Their software will be available on GitHub for any nation or terrorism group to fork their own. The defense against them will be remote people trying to hack into them.

This will also minize the gap between nations. Instead of having to build your own arsenal of robots, it will be easier to just hack into your adversaries’ robots and make them attack their makers.

Interesting times ahead.

The new echo chambers

This morning I saw those tweets by Patrick. They made me think a lot about the answers. The last question was the most interesting one.

Thinking about it, I would argue we never had “great, open to all” online communities.

The early adopters of every new social platform were like minded people. Because they were early adopters, it is expected they come from the most open minded percentiles of the society. The content they created early on attracted similar minded people to the conversation.

The communities were not great, open to all. They were in their early stages.

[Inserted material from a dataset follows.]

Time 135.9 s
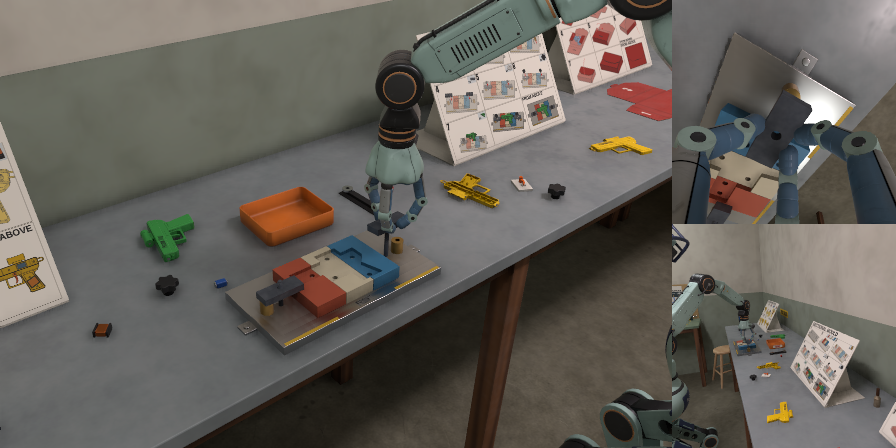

As the platforms grew, the social cohesion of the network started decaying. Facebook tried solving this by the news feed algorithm. The news feed created an algorithmic echo chamber. The algorithmic echo chamber made people stick to the platform while the conversation was still interesting.

After a while, the networks became saturated. Everyone is now on Facebook, twitter, and Quora. This resulted in two things

1) Conversation regression to the mean. It is no longer interesting, thought provoking as the early days. It is average.

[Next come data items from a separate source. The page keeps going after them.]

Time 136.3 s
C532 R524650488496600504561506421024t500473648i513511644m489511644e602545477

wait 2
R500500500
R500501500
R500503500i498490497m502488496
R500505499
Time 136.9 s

2) Public scrutiny, and abuse towards contrarian opinions – regardless of the side – became much bigger.

This led people to try finding a new safe echo chamber. The easiest solution is private groups. Handpicked similar minded people who share the same interests. They can discuss whatever they want without feeling threatened by the public.

Back to Patrick’s questions. I think we need new echo chambers that can maintain their social cohesion, while giving the opportunity for new people to join the conversation. Until then, private groups are the new echo chambers.